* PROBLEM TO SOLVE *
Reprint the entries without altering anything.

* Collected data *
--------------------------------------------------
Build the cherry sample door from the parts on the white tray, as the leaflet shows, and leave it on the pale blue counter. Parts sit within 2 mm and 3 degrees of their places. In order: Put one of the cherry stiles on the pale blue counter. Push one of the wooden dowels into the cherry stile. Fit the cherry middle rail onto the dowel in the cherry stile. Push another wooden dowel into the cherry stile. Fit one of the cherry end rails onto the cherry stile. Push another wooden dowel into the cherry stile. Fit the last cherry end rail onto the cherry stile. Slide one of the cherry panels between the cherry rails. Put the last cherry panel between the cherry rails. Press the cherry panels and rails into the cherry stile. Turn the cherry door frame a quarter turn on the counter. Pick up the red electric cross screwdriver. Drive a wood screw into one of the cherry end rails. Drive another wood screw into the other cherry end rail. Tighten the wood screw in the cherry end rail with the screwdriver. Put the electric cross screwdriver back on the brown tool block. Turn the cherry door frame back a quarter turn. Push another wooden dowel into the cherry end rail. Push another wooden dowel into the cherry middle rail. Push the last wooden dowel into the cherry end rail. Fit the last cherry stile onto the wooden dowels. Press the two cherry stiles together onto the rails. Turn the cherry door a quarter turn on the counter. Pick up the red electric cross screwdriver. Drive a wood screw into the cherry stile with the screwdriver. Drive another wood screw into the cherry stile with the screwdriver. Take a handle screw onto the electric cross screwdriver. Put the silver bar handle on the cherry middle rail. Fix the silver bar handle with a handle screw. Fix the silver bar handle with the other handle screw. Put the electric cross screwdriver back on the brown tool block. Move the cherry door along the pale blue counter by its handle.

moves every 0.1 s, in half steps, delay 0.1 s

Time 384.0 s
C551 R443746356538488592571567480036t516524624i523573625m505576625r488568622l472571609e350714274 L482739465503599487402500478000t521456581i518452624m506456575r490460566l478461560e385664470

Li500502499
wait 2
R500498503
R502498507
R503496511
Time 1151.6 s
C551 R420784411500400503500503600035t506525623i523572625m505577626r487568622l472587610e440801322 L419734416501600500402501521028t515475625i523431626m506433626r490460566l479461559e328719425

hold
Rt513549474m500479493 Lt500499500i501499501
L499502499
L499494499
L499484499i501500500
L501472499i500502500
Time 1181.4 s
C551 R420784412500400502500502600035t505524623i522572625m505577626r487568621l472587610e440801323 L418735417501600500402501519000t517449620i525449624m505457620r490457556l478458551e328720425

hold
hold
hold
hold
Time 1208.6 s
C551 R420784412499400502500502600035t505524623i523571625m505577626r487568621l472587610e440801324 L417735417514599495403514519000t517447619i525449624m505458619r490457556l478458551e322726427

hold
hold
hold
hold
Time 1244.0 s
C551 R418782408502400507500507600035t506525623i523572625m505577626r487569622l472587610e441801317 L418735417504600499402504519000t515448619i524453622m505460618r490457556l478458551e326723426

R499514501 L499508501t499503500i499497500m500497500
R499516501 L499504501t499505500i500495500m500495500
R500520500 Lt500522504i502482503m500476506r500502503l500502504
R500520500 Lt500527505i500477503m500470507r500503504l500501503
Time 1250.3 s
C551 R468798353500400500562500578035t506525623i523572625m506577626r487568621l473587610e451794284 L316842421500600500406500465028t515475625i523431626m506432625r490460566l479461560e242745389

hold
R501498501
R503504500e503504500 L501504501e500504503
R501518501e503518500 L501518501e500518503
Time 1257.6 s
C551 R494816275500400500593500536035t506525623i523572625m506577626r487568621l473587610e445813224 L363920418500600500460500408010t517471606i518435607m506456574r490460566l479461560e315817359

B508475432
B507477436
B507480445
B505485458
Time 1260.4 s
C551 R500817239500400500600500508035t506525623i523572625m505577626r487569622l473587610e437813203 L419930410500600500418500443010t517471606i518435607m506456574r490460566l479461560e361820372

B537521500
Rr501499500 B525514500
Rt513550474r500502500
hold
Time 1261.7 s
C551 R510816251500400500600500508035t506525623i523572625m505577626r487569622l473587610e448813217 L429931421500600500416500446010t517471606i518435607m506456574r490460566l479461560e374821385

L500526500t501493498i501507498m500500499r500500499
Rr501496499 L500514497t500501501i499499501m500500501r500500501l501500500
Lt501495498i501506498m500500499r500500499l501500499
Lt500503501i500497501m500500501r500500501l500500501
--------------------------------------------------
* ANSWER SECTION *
Build the cherry sample door from the parts on the white tray, as the leaflet shows, and leave it on the pale blue counter. Parts sit within 2 mm and 3 degrees of their places. In order: Put one of the cherry stiles on the pale blue counter. Push one of the wooden dowels into the cherry stile. Fit the cherry middle rail onto the dowel in the cherry stile. Push another wooden dowel into the cherry stile. Fit one of the cherry end rails onto the cherry stile. Push another wooden dowel into the cherry stile. Fit the last cherry end rail onto the cherry stile. Slide one of the cherry panels between the cherry rails. Put the last cherry panel between the cherry rails. Press the cherry panels and rails into the cherry stile. Turn the cherry door frame a quarter turn on the counter. Pick up the red electric cross screwdriver. Drive a wood screw into one of the cherry end rails. Drive another wood screw into the other cherry end rail. Tighten the wood screw in the cherry end rail with the screwdriver. Put the electric cross screwdriver back on the brown tool block. Turn the cherry door frame back a quarter turn. Push another wooden dowel into the cherry end rail. Push another wooden dowel into the cherry middle rail. Push the last wooden dowel into the cherry end rail. Fit the last cherry stile onto the wooden dowels. Press the two cherry stiles together onto the rails. Turn the cherry door a quarter turn on the counter. Pick up the red electric cross screwdriver. Drive a wood screw into the cherry stile with the screwdriver. Drive another wood screw into the cherry stile with the screwdriver. Take a handle screw onto the electric cross screwdriver. Put the silver bar handle on the cherry middle rail. Fix the silver bar handle with a handle screw. Fix the silver bar handle with the other handle screw. Put the electric cross screwdriver back on the brown tool block. Move the cherry door along the pale blue counter by its handle.

moves every 0.1 s, in half steps, delay 0.1 s

Time 384.0 s
C551 R443746356538488592571567480036t516524624i523573625m505576625r488568622l472571609e350714274 L482739465503599487402500478000t521456581i518452624m506456575r490460566l478461560e385664470

Li500502499
wait 2
R500498503
R502498507
R503496511
Time 1151.6 s
C551 R420784411500400503500503600035t506525623i523572625m505577626r487568622l472587610e440801322 L419734416501600500402501521028t515475625i523431626m506433626r490460566l479461559e328719425

hold
Rt513549474m500479493 Lt500499500i501499501
L499502499
L499494499
L499484499i501500500
L501472499i500502500
Time 1181.4 s
C551 R420784412500400502500502600035t505524623i522572625m505577626r487568621l472587610e440801323 L418735417501600500402501519000t517449620i525449624m505457620r490457556l478458551e328720425

hold
hold
hold
hold
Time 1208.6 s
C551 R420784412499400502500502600035t505524623i523571625m505577626r487568621l472587610e440801324 L417735417514599495403514519000t517447619i525449624m505458619r490457556l478458551e322726427

hold
hold
hold
hold
Time 1244.0 s
C551 R418782408502400507500507600035t506525623i523572625m505577626r487569622l472587610e441801317 L418735417504600499402504519000t515448619i524453622m505460618r490457556l478458551e326723426

R499514501 L499508501t499503500i499497500m500497500
R499516501 L499504501t499505500i500495500m500495500
R500520500 Lt500522504i502482503m500476506r500502503l500502504
R500520500 Lt500527505i500477503m500470507r500503504l500501503
Time 1250.3 s
C551 R468798353500400500562500578035t506525623i523572625m506577626r487568621l473587610e451794284 L316842421500600500406500465028t515475625i523431626m506432625r490460566l479461560e242745389

hold
R501498501
R503504500e503504500 L501504501e500504503
R501518501e503518500 L501518501e500518503
Time 1257.6 s
C551 R494816275500400500593500536035t506525623i523572625m506577626r487568621l473587610e445813224 L363920418500600500460500408010t517471606i518435607m506456574r490460566l479461560e315817359

B508475432
B507477436
B507480445
B505485458
Time 1260.4 s
C551 R500817239500400500600500508035t506525623i523572625m505577626r487569622l473587610e437813203 L419930410500600500418500443010t517471606i518435607m506456574r490460566l479461560e361820372

B537521500
Rr501499500 B525514500
Rt513550474r500502500
hold
Time 1261.7 s
C551 R510816251500400500600500508035t506525623i523572625m505577626r487569622l473587610e448813217 L429931421500600500416500446010t517471606i518435607m506456574r490460566l479461560e374821385

L500526500t501493498i501507498m500500499r500500499
Rr501496499 L500514497t500501501i499499501m500500501r500500501l501500500
Lt501495498i501506498m500500499r500500499l501500499
Lt500503501i500497501m500500501r500500501l500500501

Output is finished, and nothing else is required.